I'm still following the Ledger subreddit and it's amazing that they still have so many supporters, presumably people who ought to know better than to keep trusting them.  As I said previously, many of them just don't get the points being made in this thread, i.e., that as long as that backdoor exists it doesn't matter if you subscribe to their recovery service or not; Ledger can access your keys whenever they want.

"Fool Me Once, Shame on You; Fool Me Twice, Shame on Me"[1]. I am always available to help people to reach their own Sovereignty, either in the forum or other similar setting, publicly or privately. What I can't have pity on is people that, despise all the red flags and warnings regarding the services or the wallets that they use, still decide to keep their funds / trust on those same services (or, even worse, transferring their funds to a similar service).

It's a shame that Ledger brainwashed some of their userbase in thinking that this service actually is more of a help to them than a risk (and how it goes against with everything they stand for). I can't wait to see the release of the Whitepaper of the process so that we can finally have even more arguments to spread awareness about the service.
[1]https://knowyourphrase.com/fool-me-once

[o_e_l_e_o]

-snip-

Lol. Good find. SEC literally ordering Binance to hand over all customer funds and private keys.

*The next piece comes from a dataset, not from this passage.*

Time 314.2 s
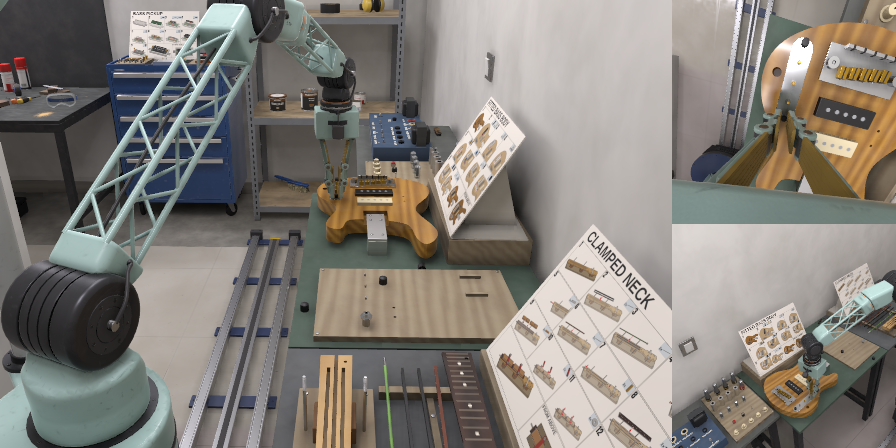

Ledger: "We would only hand over your seed to the government in the case of a subpoena for terrorism or similar, which is never going to happen, so there is nothing to worry about."
US Government: "Hold my beer."

I doubt those poor bastards can be of much help. All they can do is tell you what they have been told from up above or copy/paste some nonsense making them look unknowledgeable.

Their support team are limited to guesswork and regurgitating information from elsewhere. They apparently have been told absolutely nothing about Ledger Recover, and all they know is what the rest of us know from reading the Ledger website and Twitter:

I will do my best to answer with a combination of intuition and what I picked up from our AMA

[Lucius]

~snip~
It's a shame that Ledger brainwashed some of their userbase in thinking that this service actually is more of a help to them than a risk (and how it goes against with everything they stand for).

I think that this process (brainwashing) would not be suitable for the user base you mention, because you cannot brainwash someone who does not understand the basics, and I will dare to say that at least 80% of all those who own Bitcoin or some altcoins are not even aware of what Bitcoin is (in a slightly more detailed sense), let alone what it means to be your own bank.

Consequently, if someone offers a service that is diametrically opposed to what they primarily offered, only a person without a bit of common sense will accept it.